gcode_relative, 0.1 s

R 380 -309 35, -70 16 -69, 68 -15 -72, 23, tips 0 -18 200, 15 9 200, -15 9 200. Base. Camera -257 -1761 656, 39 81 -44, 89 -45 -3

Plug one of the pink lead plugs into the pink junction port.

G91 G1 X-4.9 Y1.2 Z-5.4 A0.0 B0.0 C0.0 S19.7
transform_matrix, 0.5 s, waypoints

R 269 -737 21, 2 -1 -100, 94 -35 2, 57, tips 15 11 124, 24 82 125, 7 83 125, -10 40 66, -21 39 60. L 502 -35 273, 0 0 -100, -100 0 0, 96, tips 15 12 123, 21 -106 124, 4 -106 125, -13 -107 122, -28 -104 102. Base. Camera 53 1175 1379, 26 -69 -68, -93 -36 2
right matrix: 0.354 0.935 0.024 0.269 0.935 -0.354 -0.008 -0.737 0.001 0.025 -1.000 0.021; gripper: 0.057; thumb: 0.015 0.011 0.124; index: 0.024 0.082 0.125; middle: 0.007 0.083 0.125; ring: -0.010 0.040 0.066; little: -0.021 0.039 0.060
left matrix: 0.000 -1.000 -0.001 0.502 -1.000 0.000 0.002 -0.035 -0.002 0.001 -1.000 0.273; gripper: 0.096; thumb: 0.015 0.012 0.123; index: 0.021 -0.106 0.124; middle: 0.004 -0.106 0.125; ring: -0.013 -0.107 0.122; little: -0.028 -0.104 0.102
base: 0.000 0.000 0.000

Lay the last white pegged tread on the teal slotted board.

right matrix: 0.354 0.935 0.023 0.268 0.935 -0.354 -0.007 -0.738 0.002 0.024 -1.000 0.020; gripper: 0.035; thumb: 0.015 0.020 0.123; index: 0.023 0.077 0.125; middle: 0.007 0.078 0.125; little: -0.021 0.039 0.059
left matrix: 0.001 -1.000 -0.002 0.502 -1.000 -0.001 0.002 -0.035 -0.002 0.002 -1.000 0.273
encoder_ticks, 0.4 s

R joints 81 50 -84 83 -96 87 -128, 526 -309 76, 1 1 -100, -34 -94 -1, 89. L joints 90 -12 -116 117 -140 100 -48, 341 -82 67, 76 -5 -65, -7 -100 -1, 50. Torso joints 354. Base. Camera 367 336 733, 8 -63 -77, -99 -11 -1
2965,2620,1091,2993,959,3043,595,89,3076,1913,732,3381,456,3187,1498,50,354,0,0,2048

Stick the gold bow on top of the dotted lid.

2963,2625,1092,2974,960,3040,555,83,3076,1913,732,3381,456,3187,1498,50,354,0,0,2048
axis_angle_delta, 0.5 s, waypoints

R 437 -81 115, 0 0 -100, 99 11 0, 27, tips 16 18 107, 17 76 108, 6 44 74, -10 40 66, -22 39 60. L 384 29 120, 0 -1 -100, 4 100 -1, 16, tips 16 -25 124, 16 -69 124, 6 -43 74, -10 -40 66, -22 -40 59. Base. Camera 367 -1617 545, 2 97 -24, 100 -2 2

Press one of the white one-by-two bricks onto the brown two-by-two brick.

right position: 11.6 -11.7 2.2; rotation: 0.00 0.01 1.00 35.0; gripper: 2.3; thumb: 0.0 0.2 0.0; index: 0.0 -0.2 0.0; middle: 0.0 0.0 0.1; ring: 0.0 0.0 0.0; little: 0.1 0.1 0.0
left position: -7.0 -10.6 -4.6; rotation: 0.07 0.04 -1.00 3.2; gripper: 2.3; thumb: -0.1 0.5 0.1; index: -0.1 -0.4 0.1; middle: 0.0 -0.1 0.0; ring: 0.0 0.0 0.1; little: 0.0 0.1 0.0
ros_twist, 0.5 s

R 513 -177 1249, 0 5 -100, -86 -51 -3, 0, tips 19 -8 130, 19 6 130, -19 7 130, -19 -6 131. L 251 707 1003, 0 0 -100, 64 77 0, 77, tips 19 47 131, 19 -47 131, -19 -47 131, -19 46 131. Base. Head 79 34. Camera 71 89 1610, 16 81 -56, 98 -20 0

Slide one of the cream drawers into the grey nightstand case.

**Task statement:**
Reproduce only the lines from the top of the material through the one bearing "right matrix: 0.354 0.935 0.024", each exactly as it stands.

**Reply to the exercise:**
gcode_relative, 0.1 s

R 380 -309 35, -70 16 -69, 68 -15 -72, 23, tips 0 -18 200, 15 9 200, -15 9 200. Base. Camera -257 -1761 656, 39 81 -44, 89 -45 -3

Plug one of the pink lead plugs into the pink junction port.

G91 G1 X-4.9 Y1.2 Z-5.4 A0.0 B0.0 C0.0 S19.7
transform_matrix, 0.5 s, waypoints

R 269 -737 21, 2 -1 -100, 94 -35 2, 57, tips 15 11 124, 24 82 125, 7 83 125, -10 40 66, -21 39 60. L 502 -35 273, 0 0 -100, -100 0 0, 96, tips 15 12 123, 21 -106 124, 4 -106 125, -13 -107 122, -28 -104 102. Base. Camera 53 1175 1379, 26 -69 -68, -93 -36 2
right matrix: 0.354 0.935 0.024 0.269 0.935 -0.354 -0.008 -0.737 0.001 0.025 -1.000 0.021; gripper: 0.057; thumb: 0.015 0.011 0.124; index: 0.024 0.082 0.125; middle: 0.007 0.083 0.125; ring: -0.010 0.040 0.066; little: -0.021 0.039 0.060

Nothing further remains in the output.